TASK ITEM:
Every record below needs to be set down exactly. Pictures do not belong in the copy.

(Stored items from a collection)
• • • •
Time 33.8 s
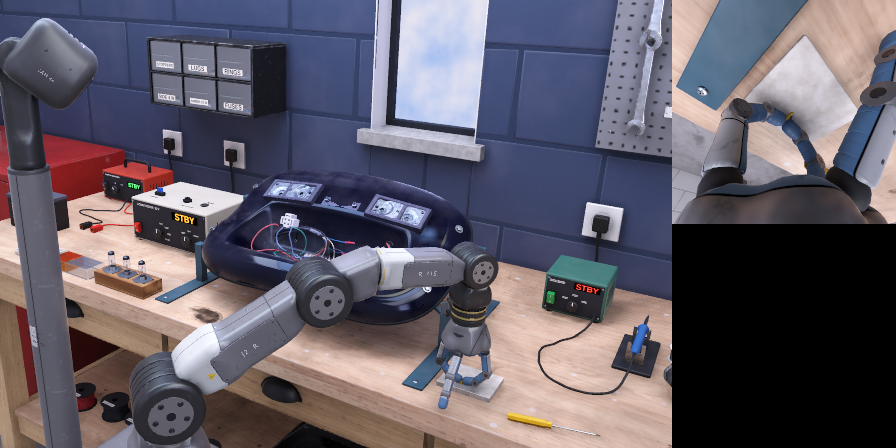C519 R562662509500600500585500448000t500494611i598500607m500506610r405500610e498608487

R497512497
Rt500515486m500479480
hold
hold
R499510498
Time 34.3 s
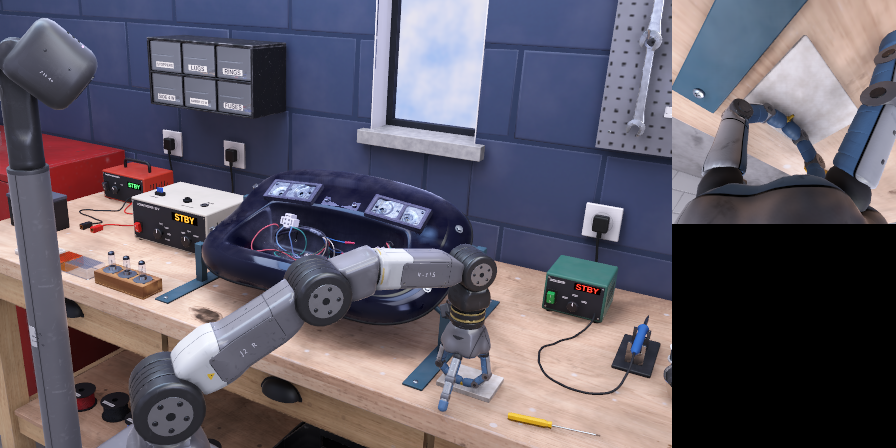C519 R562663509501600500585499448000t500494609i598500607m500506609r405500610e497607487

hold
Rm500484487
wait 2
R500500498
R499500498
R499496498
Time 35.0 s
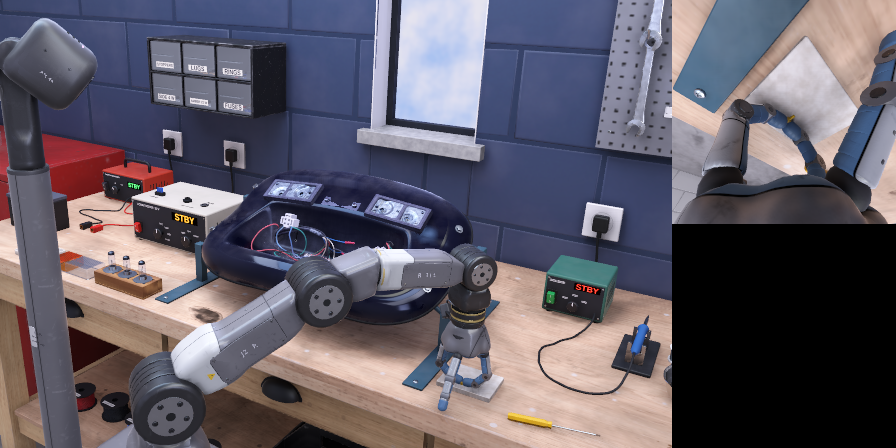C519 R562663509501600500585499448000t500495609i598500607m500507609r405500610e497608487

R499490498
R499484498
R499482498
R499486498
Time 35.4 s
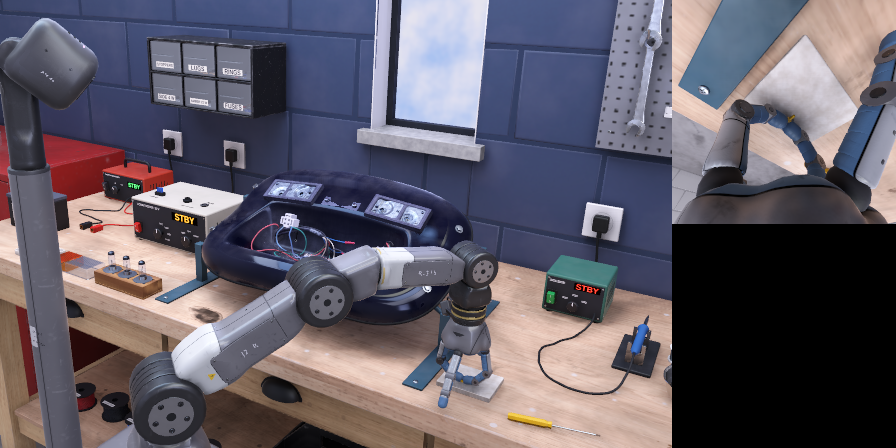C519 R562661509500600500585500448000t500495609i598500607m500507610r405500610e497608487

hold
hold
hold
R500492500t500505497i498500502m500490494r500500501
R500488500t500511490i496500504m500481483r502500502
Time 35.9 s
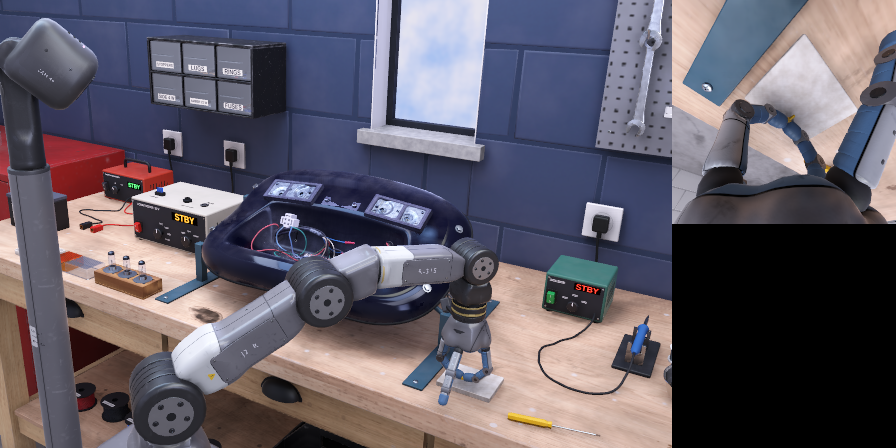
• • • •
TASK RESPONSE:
Time 33.8 s
C519 R562662509500600500585500448000t500494611i598500607m500506610r405500610e498608487

R497512497
Rt500515486m500479480
hold
hold
R499510498
Time 34.3 s
C519 R562663509501600500585499448000t500494609i598500607m500506609r405500610e497607487

hold
Rm500484487
wait 2
R500500498
R499500498
R499496498
Time 35.0 s
C519 R562663509501600500585499448000t500495609i598500607m500507609r405500610e497608487

R499490498
R499484498
R499482498
R499486498
Time 35.4 s
C519 R562661509500600500585500448000t500495609i598500607m500507610r405500610e497608487

hold
hold
hold
R500492500t500505497i498500502m500490494r500500501
R500488500t500511490i496500504m500481483r502500502
Time 35.9 s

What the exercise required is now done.